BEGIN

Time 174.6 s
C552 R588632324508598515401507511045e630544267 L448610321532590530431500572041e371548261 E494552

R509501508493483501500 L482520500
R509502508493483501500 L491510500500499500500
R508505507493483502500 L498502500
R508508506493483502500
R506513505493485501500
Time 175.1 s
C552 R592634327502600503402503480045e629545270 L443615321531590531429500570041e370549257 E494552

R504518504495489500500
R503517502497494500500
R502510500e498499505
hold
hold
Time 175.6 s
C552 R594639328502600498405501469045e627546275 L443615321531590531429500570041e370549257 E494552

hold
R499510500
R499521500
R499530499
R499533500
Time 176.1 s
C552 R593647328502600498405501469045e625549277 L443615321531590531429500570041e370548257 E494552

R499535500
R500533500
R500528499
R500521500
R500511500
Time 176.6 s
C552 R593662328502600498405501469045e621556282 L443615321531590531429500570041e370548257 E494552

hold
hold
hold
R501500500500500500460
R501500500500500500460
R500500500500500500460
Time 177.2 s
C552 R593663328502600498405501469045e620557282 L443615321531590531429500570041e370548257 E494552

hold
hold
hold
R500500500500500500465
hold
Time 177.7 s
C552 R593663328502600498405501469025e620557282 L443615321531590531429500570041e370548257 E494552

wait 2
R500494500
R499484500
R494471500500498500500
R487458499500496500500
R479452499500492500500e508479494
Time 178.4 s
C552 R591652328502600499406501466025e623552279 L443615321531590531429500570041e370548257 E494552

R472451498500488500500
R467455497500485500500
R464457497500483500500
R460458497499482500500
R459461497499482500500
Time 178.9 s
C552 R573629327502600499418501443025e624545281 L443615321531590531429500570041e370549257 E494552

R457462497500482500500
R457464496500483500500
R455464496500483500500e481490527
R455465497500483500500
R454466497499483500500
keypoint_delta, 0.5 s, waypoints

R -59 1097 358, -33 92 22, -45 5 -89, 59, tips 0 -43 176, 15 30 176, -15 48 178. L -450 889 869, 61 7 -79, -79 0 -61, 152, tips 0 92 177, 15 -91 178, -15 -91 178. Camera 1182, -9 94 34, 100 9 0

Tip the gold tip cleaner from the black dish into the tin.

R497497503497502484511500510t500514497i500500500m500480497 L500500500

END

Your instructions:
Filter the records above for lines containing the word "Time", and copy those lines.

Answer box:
Time 174.6 s
Time 175.1 s
Time 175.6 s
Time 176.1 s
Time 176.6 s
Time 177.2 s
Time 177.7 s
Time 178.4 s
Time 178.9 s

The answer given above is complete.